Apparently, 17-24 year olds make up 15% of the driving population and yet they account for 38% of all fatal collisions. Those numbers got me thinking about the American problem I reported recently. The Americans allow driving from as young as 14, and their statistics report that “teens” account for 7% of the driving population, but 20% of all driving deaths.

How do the two compare?

Let’s imagine we have 100,000 drivers and 10,000 fatalities in some time period.

The NI figures mean that 15,000 17-24 year olds would be responsible for 3,800 deaths. That works out to 0.25 deaths per 17-24 year old.

The American figures mean that 7,000 “teens” would be responsible for 2,000 deaths. And that works out to 0.28 deaths per “teen”.

It’s not that different, is it? And I bet the UK mainland isn’t much different, either.

So is raising the driving age the answer? Is extra lessons the answer? I’m not so sure. Everything points to it being the same in every civilised country.

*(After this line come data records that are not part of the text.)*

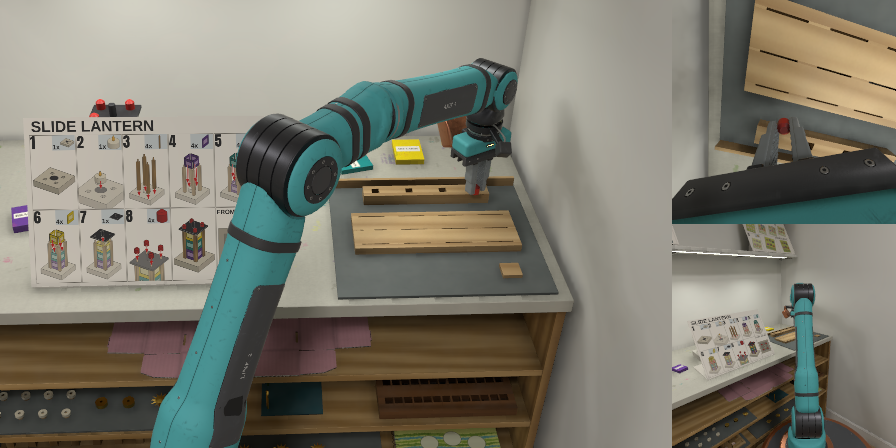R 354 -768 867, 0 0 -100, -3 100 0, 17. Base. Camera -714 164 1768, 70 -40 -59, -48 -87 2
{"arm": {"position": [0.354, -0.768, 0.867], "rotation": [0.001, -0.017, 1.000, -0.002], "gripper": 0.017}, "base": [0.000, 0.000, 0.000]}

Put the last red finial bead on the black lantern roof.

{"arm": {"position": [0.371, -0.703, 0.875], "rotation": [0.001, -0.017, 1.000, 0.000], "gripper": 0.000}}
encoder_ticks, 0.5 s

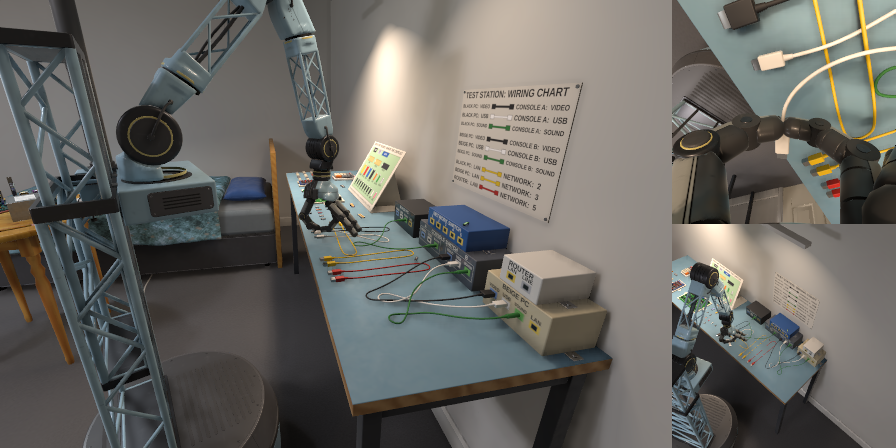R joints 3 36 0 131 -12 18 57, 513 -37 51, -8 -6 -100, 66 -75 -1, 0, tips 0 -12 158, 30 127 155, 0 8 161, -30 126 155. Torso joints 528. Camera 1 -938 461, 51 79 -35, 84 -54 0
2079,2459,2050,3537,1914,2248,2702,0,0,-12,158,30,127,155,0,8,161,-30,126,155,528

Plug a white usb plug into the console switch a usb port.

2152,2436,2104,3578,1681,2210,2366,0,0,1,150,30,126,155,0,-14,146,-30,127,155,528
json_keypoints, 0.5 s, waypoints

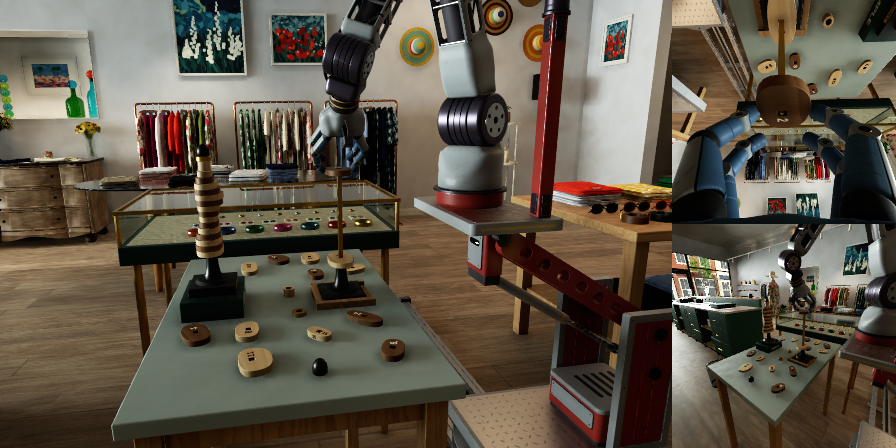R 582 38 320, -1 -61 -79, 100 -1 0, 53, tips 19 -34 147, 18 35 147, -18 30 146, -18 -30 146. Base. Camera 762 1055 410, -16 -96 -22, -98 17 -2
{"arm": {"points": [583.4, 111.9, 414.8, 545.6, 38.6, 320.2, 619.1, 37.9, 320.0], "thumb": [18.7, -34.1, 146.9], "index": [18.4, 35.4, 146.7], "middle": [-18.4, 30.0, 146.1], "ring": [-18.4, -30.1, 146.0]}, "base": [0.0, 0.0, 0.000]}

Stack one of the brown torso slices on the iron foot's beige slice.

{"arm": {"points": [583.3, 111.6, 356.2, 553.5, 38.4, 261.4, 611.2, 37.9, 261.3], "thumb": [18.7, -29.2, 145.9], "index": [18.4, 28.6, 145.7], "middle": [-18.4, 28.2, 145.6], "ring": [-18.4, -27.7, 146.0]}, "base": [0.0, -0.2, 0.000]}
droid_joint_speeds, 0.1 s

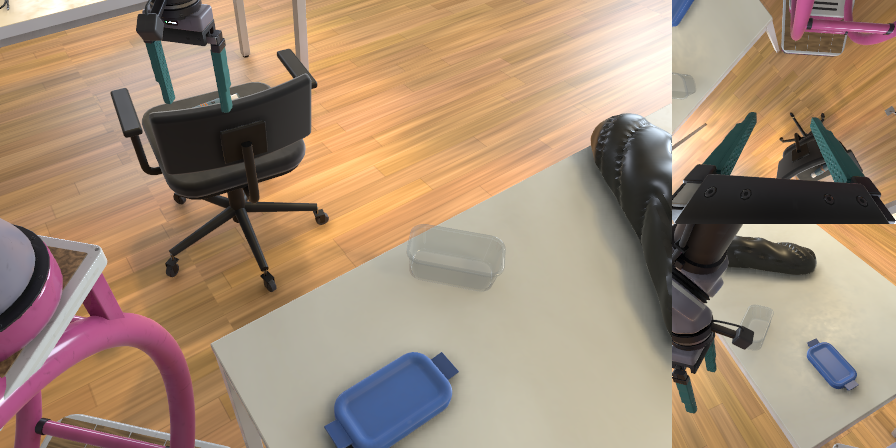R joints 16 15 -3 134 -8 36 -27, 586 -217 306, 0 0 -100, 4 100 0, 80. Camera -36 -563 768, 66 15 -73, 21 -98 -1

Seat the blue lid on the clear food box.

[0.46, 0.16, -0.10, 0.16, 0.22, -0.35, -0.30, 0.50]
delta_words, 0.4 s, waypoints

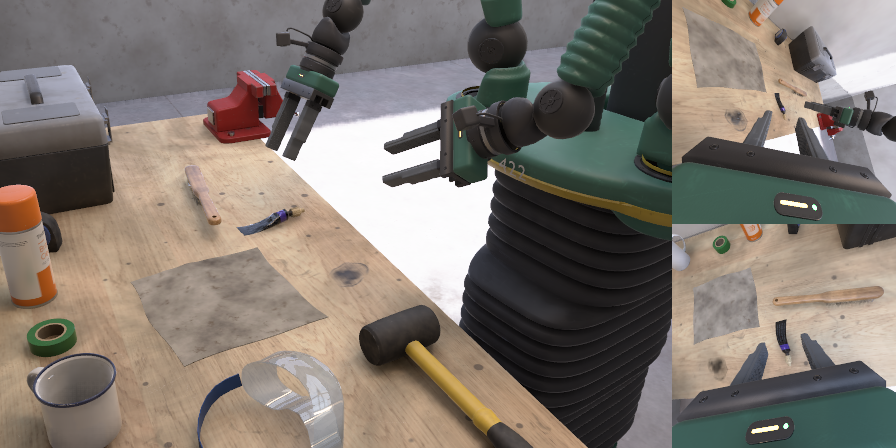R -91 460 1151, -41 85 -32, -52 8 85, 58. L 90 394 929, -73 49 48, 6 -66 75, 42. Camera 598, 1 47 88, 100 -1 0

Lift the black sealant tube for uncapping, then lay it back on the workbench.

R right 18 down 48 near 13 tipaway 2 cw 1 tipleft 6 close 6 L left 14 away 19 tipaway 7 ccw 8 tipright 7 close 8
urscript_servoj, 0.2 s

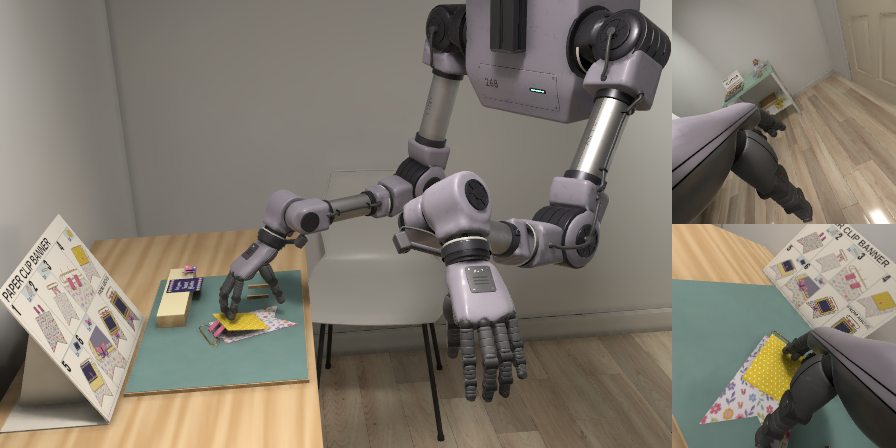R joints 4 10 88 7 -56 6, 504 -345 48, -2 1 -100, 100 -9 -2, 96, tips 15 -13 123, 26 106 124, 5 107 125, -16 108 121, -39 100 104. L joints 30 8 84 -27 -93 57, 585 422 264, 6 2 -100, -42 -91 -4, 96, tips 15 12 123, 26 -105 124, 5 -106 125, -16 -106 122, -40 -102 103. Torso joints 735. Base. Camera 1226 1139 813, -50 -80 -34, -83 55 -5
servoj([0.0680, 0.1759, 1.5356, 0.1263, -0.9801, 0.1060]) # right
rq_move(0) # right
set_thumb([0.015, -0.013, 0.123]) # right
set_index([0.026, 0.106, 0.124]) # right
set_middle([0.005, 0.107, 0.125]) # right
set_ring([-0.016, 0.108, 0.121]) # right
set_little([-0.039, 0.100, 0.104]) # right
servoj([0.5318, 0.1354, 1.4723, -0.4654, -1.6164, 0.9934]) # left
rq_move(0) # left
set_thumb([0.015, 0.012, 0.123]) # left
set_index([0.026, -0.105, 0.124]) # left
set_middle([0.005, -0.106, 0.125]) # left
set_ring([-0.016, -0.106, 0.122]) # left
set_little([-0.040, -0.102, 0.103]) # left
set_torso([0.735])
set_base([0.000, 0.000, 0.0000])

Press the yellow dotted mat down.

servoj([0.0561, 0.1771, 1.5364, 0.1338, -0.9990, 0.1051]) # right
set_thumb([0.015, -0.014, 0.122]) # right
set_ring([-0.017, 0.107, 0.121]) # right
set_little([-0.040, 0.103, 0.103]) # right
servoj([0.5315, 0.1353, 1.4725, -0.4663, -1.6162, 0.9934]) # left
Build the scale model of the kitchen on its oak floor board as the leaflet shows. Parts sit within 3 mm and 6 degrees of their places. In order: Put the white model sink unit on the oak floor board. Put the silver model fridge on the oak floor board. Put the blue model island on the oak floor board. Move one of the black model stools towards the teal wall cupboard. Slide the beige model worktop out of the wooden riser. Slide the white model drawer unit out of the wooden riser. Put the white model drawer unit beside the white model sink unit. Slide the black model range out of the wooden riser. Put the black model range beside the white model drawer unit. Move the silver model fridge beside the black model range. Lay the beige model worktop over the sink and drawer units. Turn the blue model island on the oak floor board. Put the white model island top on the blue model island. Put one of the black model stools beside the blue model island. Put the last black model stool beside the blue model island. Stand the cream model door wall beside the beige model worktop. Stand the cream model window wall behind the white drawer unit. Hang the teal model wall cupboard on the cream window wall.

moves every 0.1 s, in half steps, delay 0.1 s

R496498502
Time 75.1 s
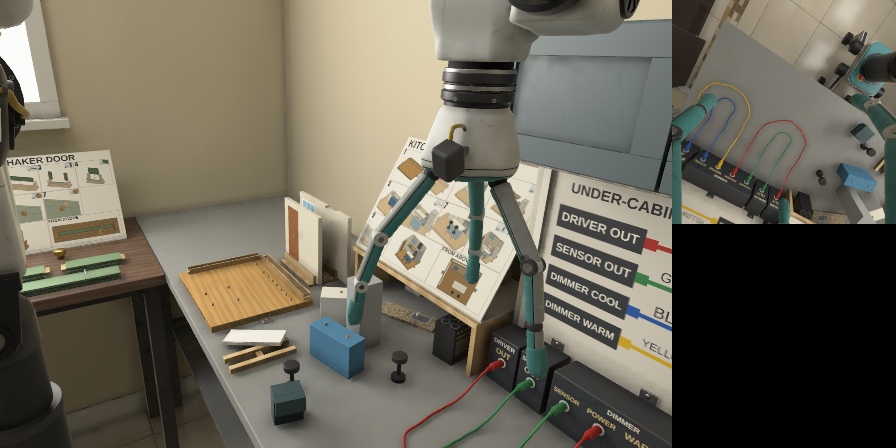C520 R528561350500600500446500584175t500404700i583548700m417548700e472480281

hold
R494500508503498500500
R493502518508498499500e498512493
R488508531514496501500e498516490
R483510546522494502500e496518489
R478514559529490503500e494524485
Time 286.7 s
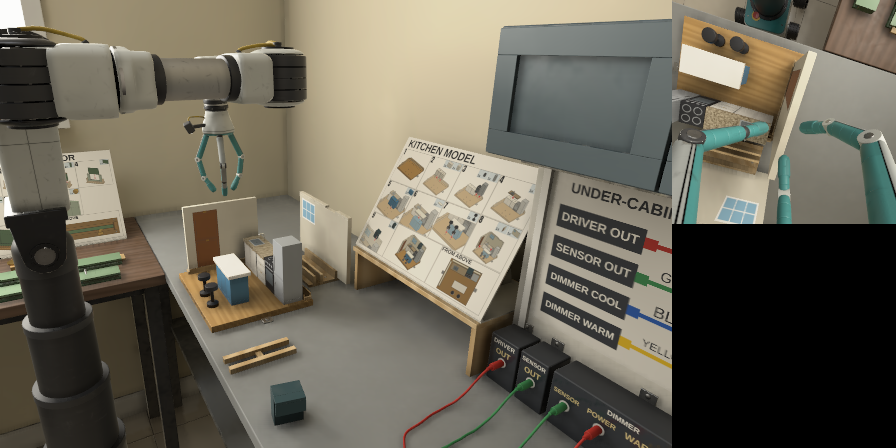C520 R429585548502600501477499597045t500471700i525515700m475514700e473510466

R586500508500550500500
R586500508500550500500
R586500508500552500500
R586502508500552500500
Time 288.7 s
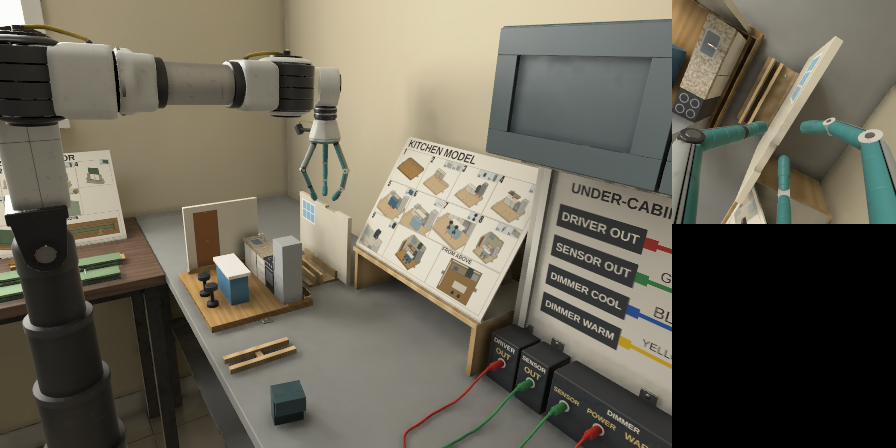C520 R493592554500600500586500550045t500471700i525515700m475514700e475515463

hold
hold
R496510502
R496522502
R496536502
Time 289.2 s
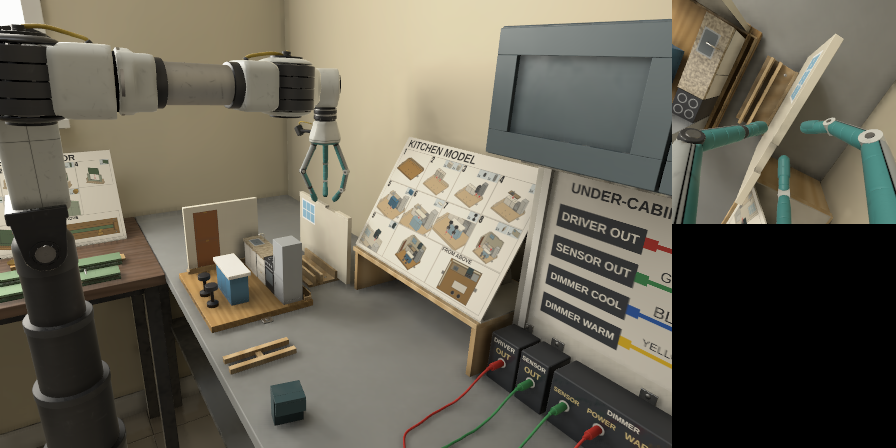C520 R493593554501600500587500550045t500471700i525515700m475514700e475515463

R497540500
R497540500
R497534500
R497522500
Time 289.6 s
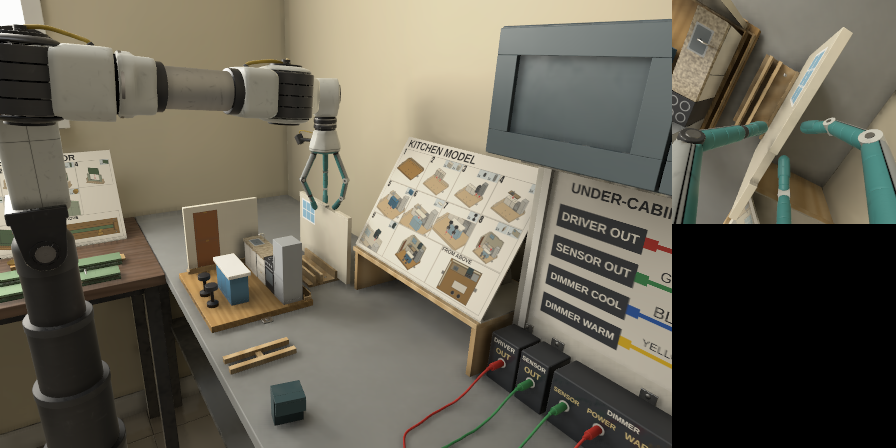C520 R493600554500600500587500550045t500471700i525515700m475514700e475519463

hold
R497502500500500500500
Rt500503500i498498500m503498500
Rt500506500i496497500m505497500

Irish Driving Tests to be Outsourced?

The Irish Times reports that the permanent outsourcing of driving tests to private companies is being looked into. A report is due later this month from the consultants who did the study.

The review was driven by spending cuts.

From what my Irish pupils have told me, Ireland has only recently brought its learner driver system to within a couple of centuries of the one we’re in now. If outsourcing were to be driven by a desire to bring Irish standrds into the 21st Century, then all well and good.

But when it is only for financial gain? Perhaps not.

Parents Pass Road Rage to Kids: Update

I wrote recently about an AA survey, and how the media had twisted it. The media seemed to be suggesting that the survey revealed parents pass on road rage to their children. That’s the only thing it was suggesting.

Here’s the proof that the media was talking utter crap.

It turns out the AA survey was of its driving instructors. “Poor use of mirrors” was the most common problem cited. This was followed by “speeding”, “failing to check blind spots”, and “not feeding the wheel when turning”.

Other bad habits include braking too hard or too late, driving too close to the vehicle in front, letting the wheel slip through their hands, using only one hand on the wheel, getting annoyed with other drivers, and coasting in neutral.

See that part in bold? An entire news story was made up from that. The survey summary simply said parents pass on bad habits – like we didn’t know that in the first place.

As I said, it has to be the biggest non-story of all time.